What that meant was that, no matter how well-versed you were in history or literature or physics or Academy Award-winning movies, sooner or later you would get a question that you couldn't answer. It might be poorly written, it might inadvertently favor your competition, it might simply be out of your league; it didn't matter. Through no fault of your own, you were going to fail.
It's not a bad philosophy of life, and I always try to remember that.
And it's especially handy when you're about to appear on a quiz show in front of 25 million people.
I had made it onto TV's "Who Wants to Be a Millionaire." All that useless and pointless knowledge, all those facts and factoids swimming in my head, had finally gotten me in a position to win hundreds of thousands of dollars.
That is, if I could (1) get into the Hot Seat, and (2) manage to answer the 15 questions required to become an instant millionaire. I had my phone-a-friends lined up, my constitutional amendments re-memorized, my bladder relieved. I was ready for host Regis Philbin to point his finger at the camera and say, "Let's play!"
A call from New York
I'm the classic "Millionaire" contestant: a guy in his mid-30s who never outgrew a love for factual minutiae. Yes, I'm one of those trivia geeks. I don't make a habit of quoting at length Monty Python routines or "This Is Spinal Tap," but I can name President Calvin Coolidge's secretary of state and at least one member of the Grass Roots. For the most part, it's not a very useful gift – plate spinning is about as socially redeeming – but it's helpful as a writer, and occasionally for winning games of Trivial Pursuit.
And, if you can make it, for playing on quiz shows.
My "Millionaire" quest began in August 1999, when the show debuted. Every night the lines were open for contestants, I called the toll-free phone number and took the three-question test. Three times over the next year, I received a callback to take the round 2, five-question semifinal quiz. Each time I blew a question and had to start over.

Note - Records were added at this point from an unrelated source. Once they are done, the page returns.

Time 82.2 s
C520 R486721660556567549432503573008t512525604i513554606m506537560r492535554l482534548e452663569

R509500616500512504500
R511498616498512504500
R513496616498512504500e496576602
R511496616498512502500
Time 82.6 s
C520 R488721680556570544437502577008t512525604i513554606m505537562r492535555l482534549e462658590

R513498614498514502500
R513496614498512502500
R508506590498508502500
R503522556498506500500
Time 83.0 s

In late November, I got the callback again. The semifinal quiz was set for Tuesday, December 5. At 3 o'clock, in the quiet of a borrowed office, I dialed the number, input the personal identification number I'd been given and waited for the five questions. This time, I didn't miss one.
Now my chances of going to New York were up to a computer, set to pick 10 of the perfect scorers at random.

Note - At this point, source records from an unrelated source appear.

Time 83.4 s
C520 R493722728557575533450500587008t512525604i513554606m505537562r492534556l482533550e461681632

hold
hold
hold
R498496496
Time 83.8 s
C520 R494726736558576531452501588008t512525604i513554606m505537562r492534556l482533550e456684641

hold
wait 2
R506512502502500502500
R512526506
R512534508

My phone rang at 4:45 that day. It was a producer from "Millionaire." After I answered a few legalistic questions, she offered her congratulations: I was going to New York for a December 12 taping.
The next few days passed in a blur. Another producer called and asked about my own minutiae. What did I do for a living? Who would sit in the relationship chair? How long had I been trying to get on the show? Did I have any fun tidbits or anecdotes about myself? What about nervous habits?

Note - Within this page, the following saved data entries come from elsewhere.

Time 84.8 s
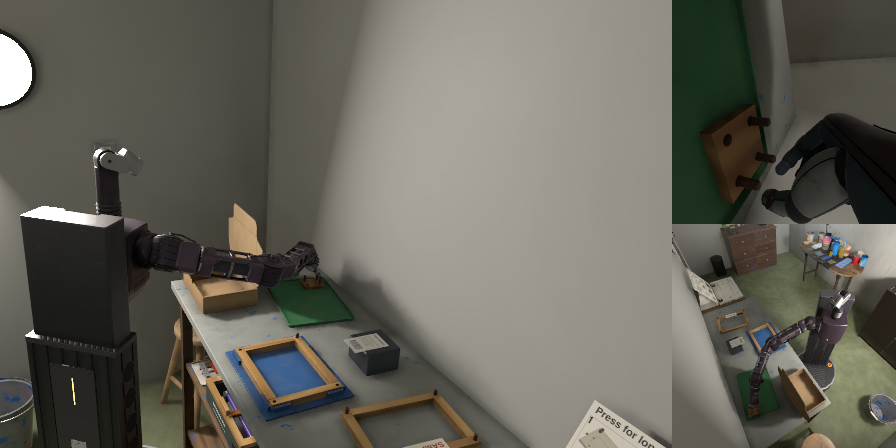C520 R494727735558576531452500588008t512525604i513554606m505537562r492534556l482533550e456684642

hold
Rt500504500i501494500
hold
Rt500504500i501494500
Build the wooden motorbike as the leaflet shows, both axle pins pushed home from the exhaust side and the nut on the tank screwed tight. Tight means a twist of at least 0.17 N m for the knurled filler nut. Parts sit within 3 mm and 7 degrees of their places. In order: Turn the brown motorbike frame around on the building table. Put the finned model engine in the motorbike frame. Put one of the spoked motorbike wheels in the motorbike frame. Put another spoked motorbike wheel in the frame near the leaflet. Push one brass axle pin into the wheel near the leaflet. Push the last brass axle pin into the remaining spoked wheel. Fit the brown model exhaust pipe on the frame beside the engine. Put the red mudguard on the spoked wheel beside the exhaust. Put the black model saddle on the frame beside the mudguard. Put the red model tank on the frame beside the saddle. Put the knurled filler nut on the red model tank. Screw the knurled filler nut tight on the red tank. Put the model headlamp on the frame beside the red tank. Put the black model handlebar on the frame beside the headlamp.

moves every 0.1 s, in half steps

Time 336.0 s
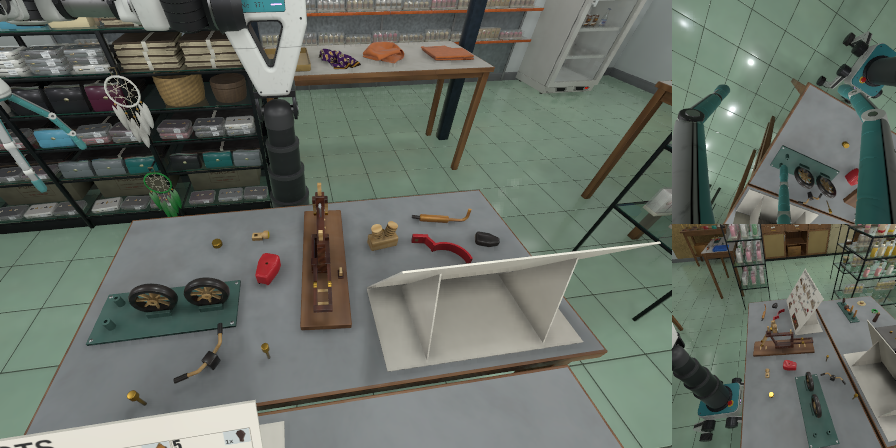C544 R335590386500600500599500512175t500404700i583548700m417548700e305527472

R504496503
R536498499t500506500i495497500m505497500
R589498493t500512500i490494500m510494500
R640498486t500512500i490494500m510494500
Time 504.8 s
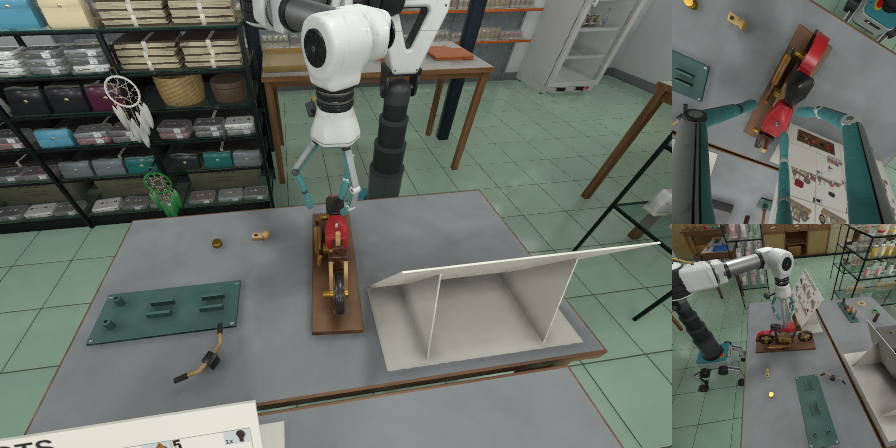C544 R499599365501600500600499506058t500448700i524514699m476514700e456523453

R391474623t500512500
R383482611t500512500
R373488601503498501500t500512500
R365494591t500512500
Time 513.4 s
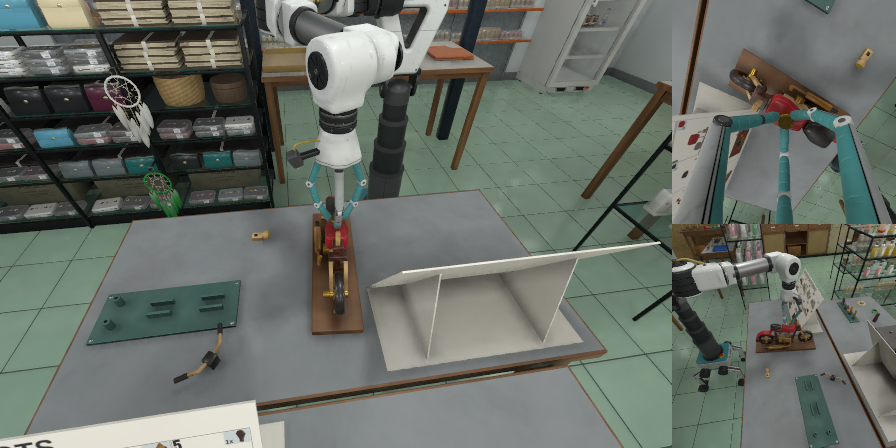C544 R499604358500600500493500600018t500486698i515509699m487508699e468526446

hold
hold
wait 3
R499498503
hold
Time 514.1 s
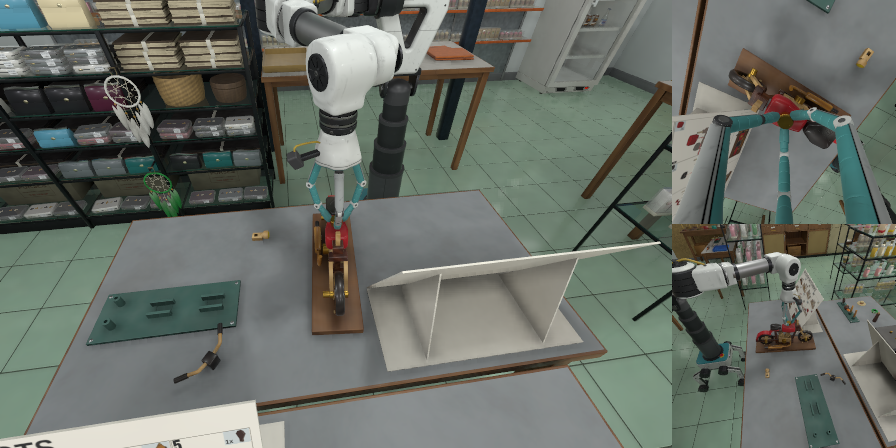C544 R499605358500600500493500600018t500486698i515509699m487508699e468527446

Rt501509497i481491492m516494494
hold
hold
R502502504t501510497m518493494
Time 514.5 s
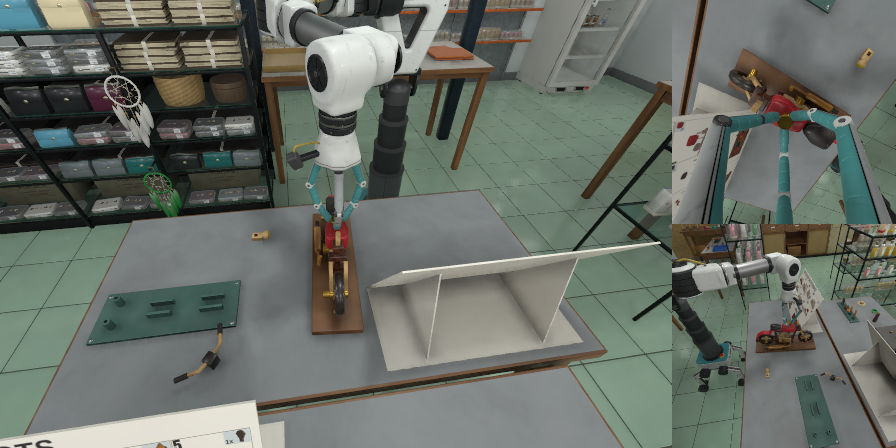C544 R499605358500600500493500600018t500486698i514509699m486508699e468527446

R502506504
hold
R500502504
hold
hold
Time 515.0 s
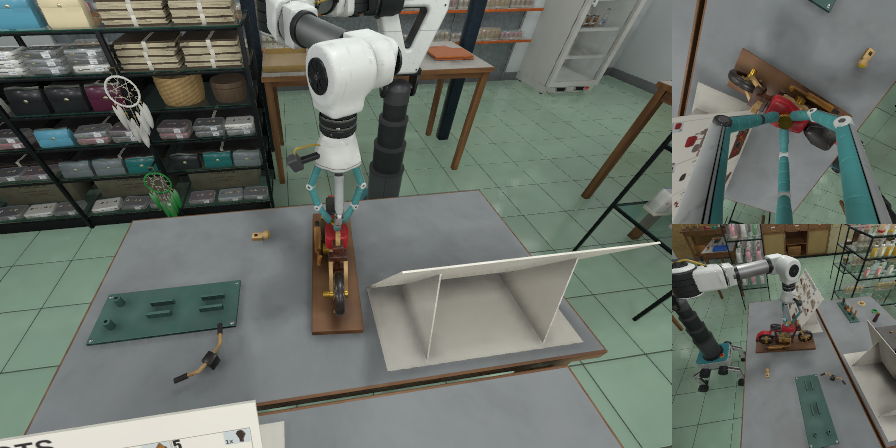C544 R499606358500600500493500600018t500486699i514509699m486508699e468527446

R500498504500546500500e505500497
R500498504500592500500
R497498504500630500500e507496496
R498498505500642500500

I tried to seem interesting.
In the meantime, I lined up my five phone-a-friends. I tapped into my old College Bowl group for four of the choices, and picked the fifth from a weekly bar trivia game I host in Atlanta.
On Monday afternoon, I drove to the Atlanta airport with my girlfriend, Sarah, where we let the "Millionaire" staff take over.
Airline e-tickets were waiting for us; a car picked us up at Newark International Airport and drove us to the Empire Hotel in Manhattan, across from Lincoln Center; and, at the contestant meeting that evening, a "Millionaire" coordinator gave us $150, representing $50 for each day we'd be in New York.
The meeting took place in a suite on the Empire's top floor, where Susan Vescera, the show's always-on-call coordinator, lives with her dogs. We introduced ourselves in the manner of total strangers thrown together on a stuck elevator, took notes on Susan's "Millionaire 101" lecture, and had our clothes judged for television-suitability. Then we went our own ways to find dinner and insomnia.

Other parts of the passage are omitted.